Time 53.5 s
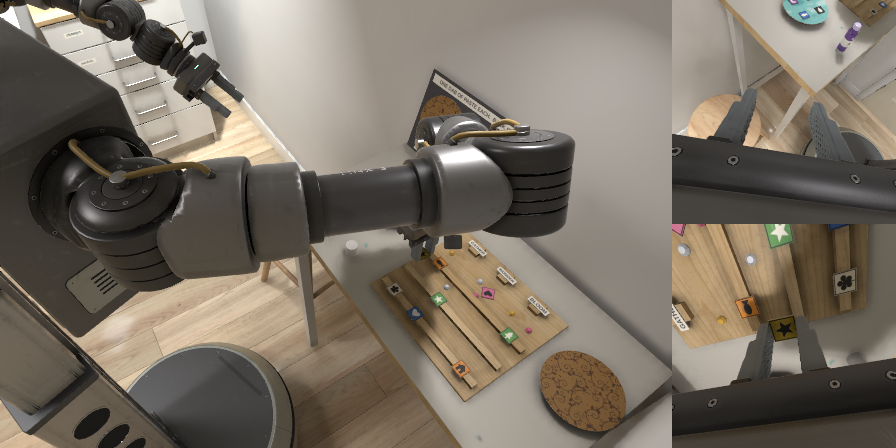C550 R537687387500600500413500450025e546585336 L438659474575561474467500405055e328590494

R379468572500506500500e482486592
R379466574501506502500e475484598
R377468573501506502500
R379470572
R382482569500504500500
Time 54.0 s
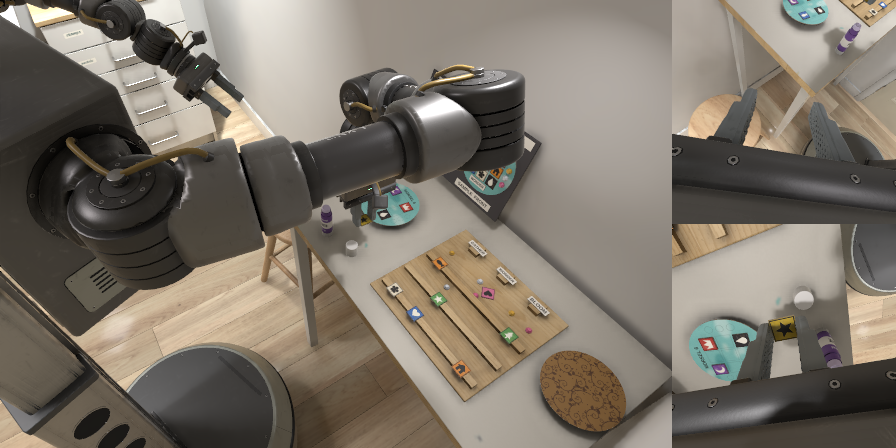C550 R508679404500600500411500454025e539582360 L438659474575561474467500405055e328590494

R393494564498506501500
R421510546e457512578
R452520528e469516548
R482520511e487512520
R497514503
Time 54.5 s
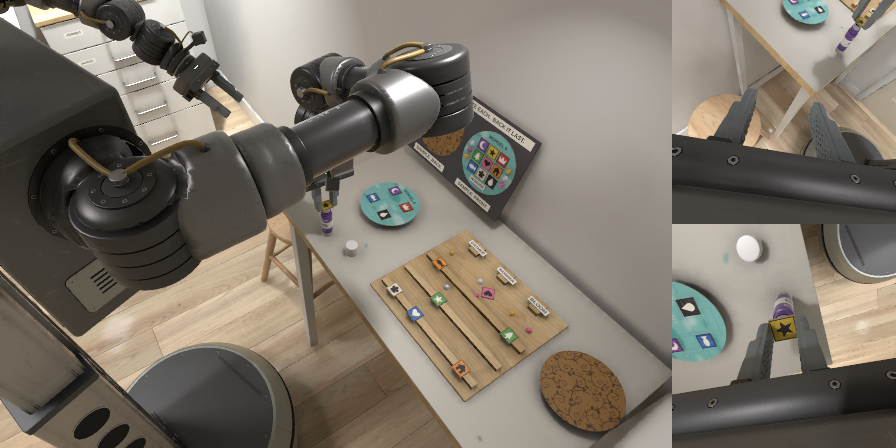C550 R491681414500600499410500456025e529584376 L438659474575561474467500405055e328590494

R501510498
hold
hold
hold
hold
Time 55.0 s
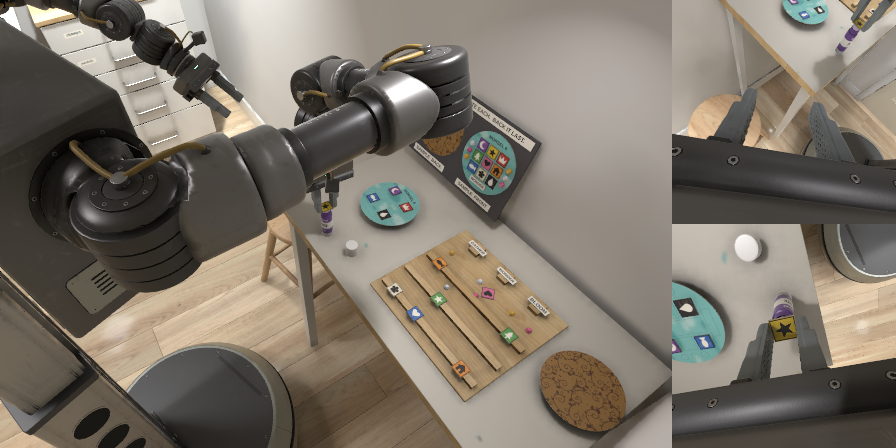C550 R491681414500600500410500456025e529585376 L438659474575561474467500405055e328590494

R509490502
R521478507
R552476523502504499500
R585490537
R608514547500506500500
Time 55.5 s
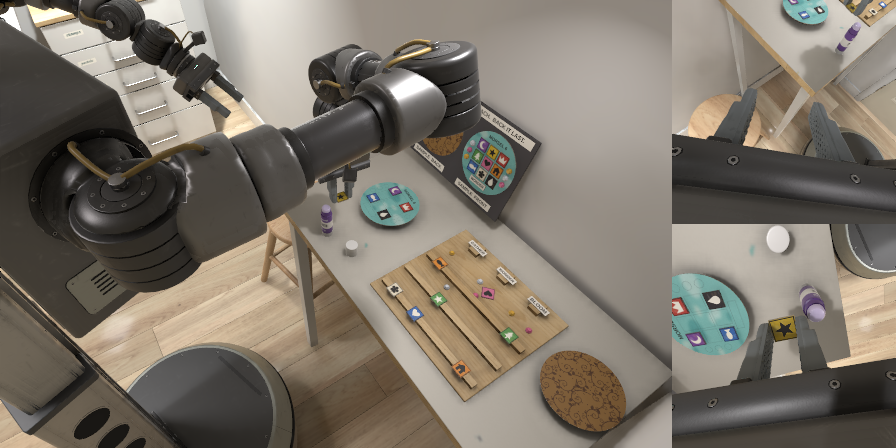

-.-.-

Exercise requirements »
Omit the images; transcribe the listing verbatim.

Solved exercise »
Time 53.5 s
C550 R537687387500600500413500450025e546585336 L438659474575561474467500405055e328590494

R379468572500506500500e482486592
R379466574501506502500e475484598
R377468573501506502500
R379470572
R382482569500504500500
Time 54.0 s
C550 R508679404500600500411500454025e539582360 L438659474575561474467500405055e328590494

R393494564498506501500
R421510546e457512578
R452520528e469516548
R482520511e487512520
R497514503
Time 54.5 s
C550 R491681414500600499410500456025e529584376 L438659474575561474467500405055e328590494

R501510498
hold
hold
hold
hold
Time 55.0 s
C550 R491681414500600500410500456025e529585376 L438659474575561474467500405055e328590494

R509490502
R521478507
R552476523502504499500
R585490537
R608514547500506500500
Time 55.5 s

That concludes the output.